This Post Was Going to be Selfish

This post was going to be selfish. I was going to write a long story on how I got accepted to be a part of the Midwestern Marx Youth League of Writers. A story of mine got accepted into my school’s Creative Writing magazine. Next Wednesday, I get my second dose of the Covid vaccine. I don’t want to write about that right now. 

I woke up thinking about Ahmaud Arbery today. I ran a couple of races this year dedicated to “social justice.” We’re encouraged to run to “end gun violence”. We’re encouraged to be quiet besides the sound of $100 running shoes hitting pavement and breaths that will never be systematically murdered. That’s enough, that’s all we can do, run and post an infographic on your story. Check it off your to-do list and go back to watching MSNBC at 9:00. Forget Ahmaud’s face, and Daunte, and George. Sit there in your white body, with your black square, and close your eyes to the reality of an existence being attacked by your own apathy. 

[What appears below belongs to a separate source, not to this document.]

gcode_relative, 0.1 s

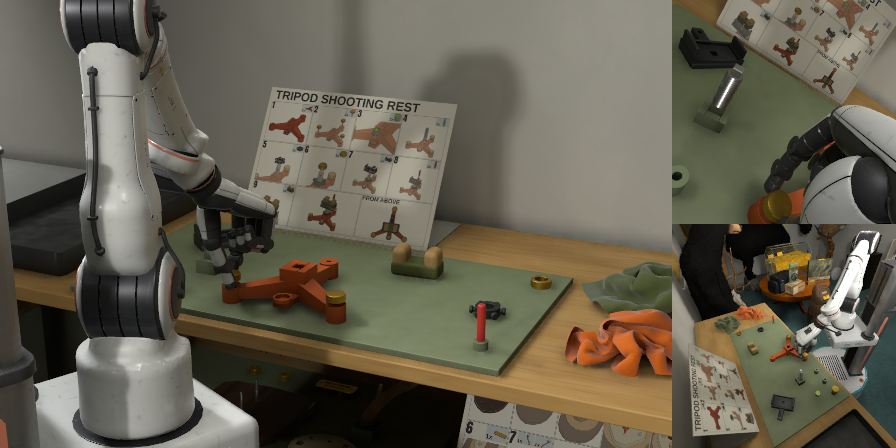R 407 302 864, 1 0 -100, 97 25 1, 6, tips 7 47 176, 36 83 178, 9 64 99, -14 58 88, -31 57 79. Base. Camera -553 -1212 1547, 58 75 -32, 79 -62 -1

This isn’t an eloquent piece of writing that The New York Times would publish. Systemic racism described to fit the right fonts and a peaceful aesthetic. There’s a resolution in this fantasy of course and it involves the white liberal continuing to be… well, a white liberal. 

I have a book about Fred Hampton just sitting on my bed staring at me. Every time I read it I stop because I know I am guilty. Which of course, only makes my guilt more dishonorable and bona fide right? I must admit it took me a whole summer to get through Malcolm X’s autobiography. Sorry, I didn’t mean the phrase “get through” I meant read through, suffered through, looked in a mirror, and saw my own violence through. 

No matter how much anti-capitalist theory I read. No matter what mutual aid I participate in. No matter how much I isolate myself from the white-liberal, I am after all, no different. Inevitably in a week from now, I’ll be posting about my own accomplishments in a society that only runs for me, until the next shooting. I should call it what it is: the next murder of a black child. 

Is this what a stream of consciousness is? Or is this just a confession of guilt? I haven’t been able to write for this blog for a little bit of time. I haven’t been able to stop thinking about Ahmaud. And that’s the concerning part, I’ve started to forget about the rest. The rest that I can distance myself from, the rest that I can’t so easily identify with that they no longer become my problem. I’m starting to forget and I’m afraid. I am starting to forget about Michael, about Trayvon, about Emmett, because today, Adam took their places. 

When you’re sailing a ship you quickly learn that a problematic system won’t do. Unless every line is in the right place, every man ready to raise the mainsail, every halyard set, only then will a ship dance across the water. We don’t have a ship let me tell you. We have an inflatable toy bobbing in an ocean with a rescue boat ten meters ahead saying we’re gonna be okay while we know we’re drowning. A lifeguard with a fear of the water. A fish that doesn’t know how to swim. Unless we get rid of this system in favor of a boat capable of supporting our weight our future is dire. We cannot continue being a capitalistic society. The lifeguards will keep joking around and we’ll just keep sinking. 

I look to the left of me and see sharks grabbing feet. People are being drowned and now I think at least I am lucky that I have this little bit of plastic between me and the sea. Sharks will keep on grabbing and incapable “lifeguards” will keep on laughing until we get hardwood underneath.

John Masefield wrote

“And all I ask is a tall ship and a star to steer her by.”

And all I can do is work to dismantle this system. To get rid of the plastic and protect my friends from the sharks. To be rescued by a ship with strong lines and a sturdy deck beneath. 

Whatever this is, this is for Ahmaud, and George, and Daunte, and all the other black folks murdered by the police. I’m sorry.